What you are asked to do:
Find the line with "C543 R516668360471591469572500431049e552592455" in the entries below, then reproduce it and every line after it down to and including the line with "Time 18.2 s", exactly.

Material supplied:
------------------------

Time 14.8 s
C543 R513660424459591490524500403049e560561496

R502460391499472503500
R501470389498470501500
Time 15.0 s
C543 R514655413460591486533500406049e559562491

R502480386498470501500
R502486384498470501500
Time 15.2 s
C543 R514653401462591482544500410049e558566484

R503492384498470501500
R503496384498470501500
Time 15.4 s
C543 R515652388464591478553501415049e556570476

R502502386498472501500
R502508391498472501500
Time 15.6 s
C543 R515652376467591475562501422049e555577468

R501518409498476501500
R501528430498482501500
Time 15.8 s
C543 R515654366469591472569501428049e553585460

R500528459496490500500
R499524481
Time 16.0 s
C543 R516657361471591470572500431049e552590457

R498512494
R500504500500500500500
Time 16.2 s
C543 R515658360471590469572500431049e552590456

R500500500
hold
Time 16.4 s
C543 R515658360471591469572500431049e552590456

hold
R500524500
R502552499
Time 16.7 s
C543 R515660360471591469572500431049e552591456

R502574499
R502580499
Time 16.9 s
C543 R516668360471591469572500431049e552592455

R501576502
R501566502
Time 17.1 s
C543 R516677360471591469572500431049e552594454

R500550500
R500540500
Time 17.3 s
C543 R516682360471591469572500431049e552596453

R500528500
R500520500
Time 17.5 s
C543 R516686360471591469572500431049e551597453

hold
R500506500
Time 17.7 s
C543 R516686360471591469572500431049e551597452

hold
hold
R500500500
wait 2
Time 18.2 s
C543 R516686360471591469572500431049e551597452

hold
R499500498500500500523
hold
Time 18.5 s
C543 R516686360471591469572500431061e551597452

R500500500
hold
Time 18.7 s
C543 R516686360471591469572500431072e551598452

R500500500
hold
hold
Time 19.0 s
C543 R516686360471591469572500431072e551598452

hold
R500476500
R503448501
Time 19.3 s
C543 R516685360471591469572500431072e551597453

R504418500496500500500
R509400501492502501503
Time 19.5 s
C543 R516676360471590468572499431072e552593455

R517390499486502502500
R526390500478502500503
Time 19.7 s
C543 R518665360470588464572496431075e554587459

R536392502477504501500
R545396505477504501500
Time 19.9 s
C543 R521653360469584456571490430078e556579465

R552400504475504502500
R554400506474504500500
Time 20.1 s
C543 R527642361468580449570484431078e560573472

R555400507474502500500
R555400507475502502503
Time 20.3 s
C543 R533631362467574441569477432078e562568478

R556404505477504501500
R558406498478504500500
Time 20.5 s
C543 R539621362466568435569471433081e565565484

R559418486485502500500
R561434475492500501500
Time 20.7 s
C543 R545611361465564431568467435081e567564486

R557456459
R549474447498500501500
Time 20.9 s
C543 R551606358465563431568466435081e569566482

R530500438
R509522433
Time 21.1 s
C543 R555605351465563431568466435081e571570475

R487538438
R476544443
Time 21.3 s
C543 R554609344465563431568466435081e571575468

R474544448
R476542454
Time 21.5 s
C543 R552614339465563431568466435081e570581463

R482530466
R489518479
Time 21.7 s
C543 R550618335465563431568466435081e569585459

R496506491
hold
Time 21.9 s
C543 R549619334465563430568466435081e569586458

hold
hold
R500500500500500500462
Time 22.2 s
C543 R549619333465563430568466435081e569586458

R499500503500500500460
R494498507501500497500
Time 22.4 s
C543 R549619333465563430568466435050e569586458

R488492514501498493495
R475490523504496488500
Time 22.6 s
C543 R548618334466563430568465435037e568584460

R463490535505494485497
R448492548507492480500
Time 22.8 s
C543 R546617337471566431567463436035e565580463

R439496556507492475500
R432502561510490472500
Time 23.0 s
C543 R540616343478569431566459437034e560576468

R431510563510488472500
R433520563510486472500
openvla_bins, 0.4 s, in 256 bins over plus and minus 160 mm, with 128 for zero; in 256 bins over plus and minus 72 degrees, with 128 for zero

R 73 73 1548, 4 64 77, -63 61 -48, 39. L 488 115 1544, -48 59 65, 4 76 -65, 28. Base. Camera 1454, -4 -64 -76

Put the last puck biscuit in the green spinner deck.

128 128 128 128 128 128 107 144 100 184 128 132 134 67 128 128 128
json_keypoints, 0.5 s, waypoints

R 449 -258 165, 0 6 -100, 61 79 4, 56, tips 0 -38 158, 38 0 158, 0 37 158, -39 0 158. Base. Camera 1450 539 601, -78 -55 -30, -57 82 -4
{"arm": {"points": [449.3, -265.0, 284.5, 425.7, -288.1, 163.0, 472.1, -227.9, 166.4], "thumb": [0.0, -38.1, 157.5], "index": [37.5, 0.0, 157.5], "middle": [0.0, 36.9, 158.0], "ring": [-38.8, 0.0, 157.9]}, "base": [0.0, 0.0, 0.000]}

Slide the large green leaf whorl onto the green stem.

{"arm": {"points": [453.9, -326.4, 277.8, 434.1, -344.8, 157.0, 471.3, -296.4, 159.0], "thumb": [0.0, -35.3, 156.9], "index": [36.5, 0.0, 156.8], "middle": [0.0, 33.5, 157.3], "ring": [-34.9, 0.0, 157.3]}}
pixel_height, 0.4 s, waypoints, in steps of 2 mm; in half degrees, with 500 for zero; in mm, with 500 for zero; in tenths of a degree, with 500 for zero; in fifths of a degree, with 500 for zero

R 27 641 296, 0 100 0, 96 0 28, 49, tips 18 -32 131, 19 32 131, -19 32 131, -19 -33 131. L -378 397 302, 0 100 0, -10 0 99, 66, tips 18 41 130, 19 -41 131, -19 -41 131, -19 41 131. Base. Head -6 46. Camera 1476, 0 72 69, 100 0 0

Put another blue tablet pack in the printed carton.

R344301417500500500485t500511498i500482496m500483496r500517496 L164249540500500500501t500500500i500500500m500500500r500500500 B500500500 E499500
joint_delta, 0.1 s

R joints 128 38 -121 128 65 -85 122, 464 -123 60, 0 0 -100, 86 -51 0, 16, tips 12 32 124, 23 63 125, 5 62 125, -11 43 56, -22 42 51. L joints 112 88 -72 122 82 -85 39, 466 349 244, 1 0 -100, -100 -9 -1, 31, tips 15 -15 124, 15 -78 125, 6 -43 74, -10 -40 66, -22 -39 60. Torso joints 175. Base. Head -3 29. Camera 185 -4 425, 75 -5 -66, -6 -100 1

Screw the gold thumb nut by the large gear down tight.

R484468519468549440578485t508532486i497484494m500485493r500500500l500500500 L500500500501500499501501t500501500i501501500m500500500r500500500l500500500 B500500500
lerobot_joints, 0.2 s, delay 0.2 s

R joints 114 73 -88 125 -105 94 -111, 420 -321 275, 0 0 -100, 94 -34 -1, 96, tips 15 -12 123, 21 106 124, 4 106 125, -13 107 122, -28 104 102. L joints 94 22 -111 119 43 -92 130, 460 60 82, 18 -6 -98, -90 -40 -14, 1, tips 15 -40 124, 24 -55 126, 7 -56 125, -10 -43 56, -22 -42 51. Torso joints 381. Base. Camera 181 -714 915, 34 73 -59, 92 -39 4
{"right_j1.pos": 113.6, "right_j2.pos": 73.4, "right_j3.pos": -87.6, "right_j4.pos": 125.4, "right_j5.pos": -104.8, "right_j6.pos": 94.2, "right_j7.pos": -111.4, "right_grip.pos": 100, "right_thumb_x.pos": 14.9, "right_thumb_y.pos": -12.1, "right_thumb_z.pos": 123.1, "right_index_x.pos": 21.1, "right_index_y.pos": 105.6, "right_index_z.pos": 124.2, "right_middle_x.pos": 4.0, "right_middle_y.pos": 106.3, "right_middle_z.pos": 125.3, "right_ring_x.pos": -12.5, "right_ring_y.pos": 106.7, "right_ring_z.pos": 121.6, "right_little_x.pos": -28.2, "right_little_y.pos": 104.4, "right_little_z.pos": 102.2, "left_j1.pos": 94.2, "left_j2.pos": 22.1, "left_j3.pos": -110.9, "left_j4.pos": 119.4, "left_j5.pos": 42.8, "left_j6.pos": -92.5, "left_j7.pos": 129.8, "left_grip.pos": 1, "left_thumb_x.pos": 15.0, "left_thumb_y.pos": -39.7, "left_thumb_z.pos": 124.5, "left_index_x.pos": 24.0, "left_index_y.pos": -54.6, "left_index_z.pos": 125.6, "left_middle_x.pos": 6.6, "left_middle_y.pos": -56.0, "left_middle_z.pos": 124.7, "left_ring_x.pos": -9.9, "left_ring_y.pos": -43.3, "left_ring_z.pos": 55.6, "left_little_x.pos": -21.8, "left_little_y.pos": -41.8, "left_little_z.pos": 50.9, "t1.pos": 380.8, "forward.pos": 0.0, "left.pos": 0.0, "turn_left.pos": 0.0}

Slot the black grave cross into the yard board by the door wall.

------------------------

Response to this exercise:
C543 R516668360471591469572500431049e552592455

R501576502
R501566502
Time 17.1 s
C543 R516677360471591469572500431049e552594454

R500550500
R500540500
Time 17.3 s
C543 R516682360471591469572500431049e552596453

R500528500
R500520500
Time 17.5 s
C543 R516686360471591469572500431049e551597453

hold
R500506500
Time 17.7 s
C543 R516686360471591469572500431049e551597452

hold
hold
R500500500
wait 2
Time 18.2 s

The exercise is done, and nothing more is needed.